Search code examples
mongodbapache-sparkapache-spark-sqlsubdocument

MongoSpark - convert bson Document to Map[String, Double]


In my MongoDB database I have a collection of the following documents: enter image description here

As one can see, each document has some nested documents (Decade, Title, Plot, Genres, etc.). Those are kinda Map representations of SparseVectors that I came up with. And are actually generated with my other Spark job.

As it appeared, these kinds of documents can't be easily read into the Spark DataFrame.

I was thinking how I can actually read such Documents into a Dataframe where each subdocument will be represented not by a bson Document but by a simple Map[String, Double]. Because each of those subdocuments is absolutely arbitrary and contains arbitrary number of numeric fields.

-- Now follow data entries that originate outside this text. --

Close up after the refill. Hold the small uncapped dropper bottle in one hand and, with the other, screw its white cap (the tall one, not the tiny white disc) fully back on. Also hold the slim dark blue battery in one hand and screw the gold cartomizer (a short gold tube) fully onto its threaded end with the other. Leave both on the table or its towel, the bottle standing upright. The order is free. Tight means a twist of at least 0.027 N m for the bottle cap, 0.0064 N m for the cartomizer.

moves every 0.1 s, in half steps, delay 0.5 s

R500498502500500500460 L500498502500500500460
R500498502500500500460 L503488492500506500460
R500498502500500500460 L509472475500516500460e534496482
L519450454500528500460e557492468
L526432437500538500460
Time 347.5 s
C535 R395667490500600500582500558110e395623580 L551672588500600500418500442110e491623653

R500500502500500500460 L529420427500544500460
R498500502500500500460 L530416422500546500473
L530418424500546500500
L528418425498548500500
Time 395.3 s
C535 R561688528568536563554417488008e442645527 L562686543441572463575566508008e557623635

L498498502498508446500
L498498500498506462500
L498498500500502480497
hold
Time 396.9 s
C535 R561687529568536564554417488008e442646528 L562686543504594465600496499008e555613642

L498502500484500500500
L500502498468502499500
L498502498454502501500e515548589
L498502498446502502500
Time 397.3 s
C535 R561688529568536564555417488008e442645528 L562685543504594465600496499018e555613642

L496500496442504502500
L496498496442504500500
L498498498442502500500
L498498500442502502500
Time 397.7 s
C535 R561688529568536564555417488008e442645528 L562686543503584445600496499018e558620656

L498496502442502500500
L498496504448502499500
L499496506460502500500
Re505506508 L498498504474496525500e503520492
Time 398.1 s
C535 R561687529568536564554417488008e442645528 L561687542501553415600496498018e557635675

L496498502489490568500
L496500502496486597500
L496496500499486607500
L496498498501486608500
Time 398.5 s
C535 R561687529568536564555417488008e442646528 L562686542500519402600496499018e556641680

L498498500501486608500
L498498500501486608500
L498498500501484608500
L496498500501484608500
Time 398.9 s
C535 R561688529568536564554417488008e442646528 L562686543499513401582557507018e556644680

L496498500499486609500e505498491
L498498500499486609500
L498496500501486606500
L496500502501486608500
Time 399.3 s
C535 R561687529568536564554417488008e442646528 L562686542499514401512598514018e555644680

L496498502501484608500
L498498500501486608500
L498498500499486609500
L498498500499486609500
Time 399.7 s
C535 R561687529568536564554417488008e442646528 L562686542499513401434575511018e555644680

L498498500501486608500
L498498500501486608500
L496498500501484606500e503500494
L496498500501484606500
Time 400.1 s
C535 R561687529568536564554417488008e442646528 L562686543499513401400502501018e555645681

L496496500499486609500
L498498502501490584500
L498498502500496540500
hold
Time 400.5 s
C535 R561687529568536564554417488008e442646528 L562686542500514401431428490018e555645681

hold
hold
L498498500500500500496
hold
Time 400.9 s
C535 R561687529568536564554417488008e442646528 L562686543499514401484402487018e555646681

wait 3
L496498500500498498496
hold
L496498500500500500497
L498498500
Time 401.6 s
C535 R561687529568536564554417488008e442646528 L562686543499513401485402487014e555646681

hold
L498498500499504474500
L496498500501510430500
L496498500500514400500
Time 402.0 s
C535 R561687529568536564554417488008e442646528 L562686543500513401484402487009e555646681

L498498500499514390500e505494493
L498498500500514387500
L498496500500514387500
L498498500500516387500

Is there a way to deal with such documents?


Solution

  • Managed to solve it. Here's how:

    import spark.implicits._
    final case class MovieData(imdbID: Int,
                           Title: Map[Int, Double],
                           Decade: Map[Int, Double],
                           Plot: Map[Int, Double],
                           Genres: Map[Int, Double],
                           Actors: Map[Int, Double],
                           Countries: Map[Int, Double],
                           Writers: Map[Int, Double],
                           Directors: Map[Int, Double],
                           Productions: Map[Int, Double]
                          )
    
    val movieDataDf = MongoSpark
      .load(sc, moviesDataConfig).rdd.map((doc: Document) => {
        MovieData(
          doc.get("imdbID").asInstanceOf[Int],
          documentToMap(doc.get("Title").asInstanceOf[Document]),
          documentToMap(doc.get("Decade").asInstanceOf[Document]),
          documentToMap(doc.get("Plot").asInstanceOf[Document]),
          documentToMap(doc.get("Genres").asInstanceOf[Document]),
          documentToMap(doc.get("Actors").asInstanceOf[Document]),
          documentToMap(doc.get("Countries").asInstanceOf[Document]),
          documentToMap(doc.get("Writers").asInstanceOf[Document]),
          documentToMap(doc.get("Directors").asInstanceOf[Document]),
          documentToMap(doc.get("Productions").asInstanceOf[Document])
        )
    }).toDF()
    
    def documentToMap(doc: Document): Map[Int, Double] = {
      doc.keySet().toArray.map(key => {
        (key.toString.toInt, doc.getDouble(key).toDouble)
      }).toMap
    }
    

    Hopefully the code is self-explanatory. Some type casting and conversions did the job. Probably, not the most elegant solution though.